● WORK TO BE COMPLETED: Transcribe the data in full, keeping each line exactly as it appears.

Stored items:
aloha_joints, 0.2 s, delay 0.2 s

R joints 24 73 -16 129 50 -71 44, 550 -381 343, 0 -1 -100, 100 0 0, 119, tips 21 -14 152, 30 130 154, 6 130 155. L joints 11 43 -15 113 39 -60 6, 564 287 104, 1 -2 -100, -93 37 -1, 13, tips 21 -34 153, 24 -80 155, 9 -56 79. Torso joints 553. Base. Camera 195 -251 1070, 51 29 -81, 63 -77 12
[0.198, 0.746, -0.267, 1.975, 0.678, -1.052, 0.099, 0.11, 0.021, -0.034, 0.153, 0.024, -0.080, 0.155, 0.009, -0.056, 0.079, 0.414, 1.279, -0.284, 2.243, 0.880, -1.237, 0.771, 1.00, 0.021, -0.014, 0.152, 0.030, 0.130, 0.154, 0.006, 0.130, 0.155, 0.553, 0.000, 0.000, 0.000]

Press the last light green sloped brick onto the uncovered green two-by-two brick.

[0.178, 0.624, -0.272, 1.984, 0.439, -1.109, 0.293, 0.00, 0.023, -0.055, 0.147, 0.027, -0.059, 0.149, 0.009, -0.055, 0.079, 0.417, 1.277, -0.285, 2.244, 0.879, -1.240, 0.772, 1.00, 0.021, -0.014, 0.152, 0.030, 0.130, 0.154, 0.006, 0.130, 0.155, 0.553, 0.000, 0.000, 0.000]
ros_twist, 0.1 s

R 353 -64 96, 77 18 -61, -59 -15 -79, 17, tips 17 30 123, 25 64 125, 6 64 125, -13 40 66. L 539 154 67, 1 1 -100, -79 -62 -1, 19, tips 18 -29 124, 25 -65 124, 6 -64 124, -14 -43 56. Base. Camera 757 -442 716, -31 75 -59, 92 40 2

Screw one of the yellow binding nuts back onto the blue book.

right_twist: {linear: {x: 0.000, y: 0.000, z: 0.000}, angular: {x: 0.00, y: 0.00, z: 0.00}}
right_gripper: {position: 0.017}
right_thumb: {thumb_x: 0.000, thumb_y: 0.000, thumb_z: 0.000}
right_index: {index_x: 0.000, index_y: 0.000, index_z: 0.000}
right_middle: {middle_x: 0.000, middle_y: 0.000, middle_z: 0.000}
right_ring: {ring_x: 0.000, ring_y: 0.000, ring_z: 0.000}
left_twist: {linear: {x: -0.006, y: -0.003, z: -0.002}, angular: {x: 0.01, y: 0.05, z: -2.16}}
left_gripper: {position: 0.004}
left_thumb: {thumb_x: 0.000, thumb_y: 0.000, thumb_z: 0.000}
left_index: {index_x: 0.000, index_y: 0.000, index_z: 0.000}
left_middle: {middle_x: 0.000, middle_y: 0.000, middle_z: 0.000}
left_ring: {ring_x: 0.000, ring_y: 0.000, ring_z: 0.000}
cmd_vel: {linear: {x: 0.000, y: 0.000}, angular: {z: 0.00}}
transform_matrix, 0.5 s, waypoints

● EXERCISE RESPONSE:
aloha_joints, 0.2 s, delay 0.2 s

R joints 24 73 -16 129 50 -71 44, 550 -381 343, 0 -1 -100, 100 0 0, 119, tips 21 -14 152, 30 130 154, 6 130 155. L joints 11 43 -15 113 39 -60 6, 564 287 104, 1 -2 -100, -93 37 -1, 13, tips 21 -34 153, 24 -80 155, 9 -56 79. Torso joints 553. Base. Camera 195 -251 1070, 51 29 -81, 63 -77 12
[0.198, 0.746, -0.267, 1.975, 0.678, -1.052, 0.099, 0.11, 0.021, -0.034, 0.153, 0.024, -0.080, 0.155, 0.009, -0.056, 0.079, 0.414, 1.279, -0.284, 2.243, 0.880, -1.237, 0.771, 1.00, 0.021, -0.014, 0.152, 0.030, 0.130, 0.154, 0.006, 0.130, 0.155, 0.553, 0.000, 0.000, 0.000]

Press the last light green sloped brick onto the uncovered green two-by-two brick.

[0.178, 0.624, -0.272, 1.984, 0.439, -1.109, 0.293, 0.00, 0.023, -0.055, 0.147, 0.027, -0.059, 0.149, 0.009, -0.055, 0.079, 0.417, 1.277, -0.285, 2.244, 0.879, -1.240, 0.772, 1.00, 0.021, -0.014, 0.152, 0.030, 0.130, 0.154, 0.006, 0.130, 0.155, 0.553, 0.000, 0.000, 0.000]
ros_twist, 0.1 s

R 353 -64 96, 77 18 -61, -59 -15 -79, 17, tips 17 30 123, 25 64 125, 6 64 125, -13 40 66. L 539 154 67, 1 1 -100, -79 -62 -1, 19, tips 18 -29 124, 25 -65 124, 6 -64 124, -14 -43 56. Base. Camera 757 -442 716, -31 75 -59, 92 40 2

Screw one of the yellow binding nuts back onto the blue book.

right_twist: {linear: {x: 0.000, y: 0.000, z: 0.000}, angular: {x: 0.00, y: 0.00, z: 0.00}}
right_gripper: {position: 0.017}
right_thumb: {thumb_x: 0.000, thumb_y: 0.000, thumb_z: 0.000}
right_index: {index_x: 0.000, index_y: 0.000, index_z: 0.000}
right_middle: {middle_x: 0.000, middle_y: 0.000, middle_z: 0.000}
right_ring: {ring_x: 0.000, ring_y: 0.000, ring_z: 0.000}
left_twist: {linear: {x: -0.006, y: -0.003, z: -0.002}, angular: {x: 0.01, y: 0.05, z: -2.16}}
left_gripper: {position: 0.004}
left_thumb: {thumb_x: 0.000, thumb_y: 0.000, thumb_z: 0.000}
left_index: {index_x: 0.000, index_y: 0.000, index_z: 0.000}
left_middle: {middle_x: 0.000, middle_y: 0.000, middle_z: 0.000}
left_ring: {ring_x: 0.000, ring_y: 0.000, ring_z: 0.000}
cmd_vel: {linear: {x: 0.000, y: 0.000}, angular: {z: 0.00}}
transform_matrix, 0.5 s, waypoints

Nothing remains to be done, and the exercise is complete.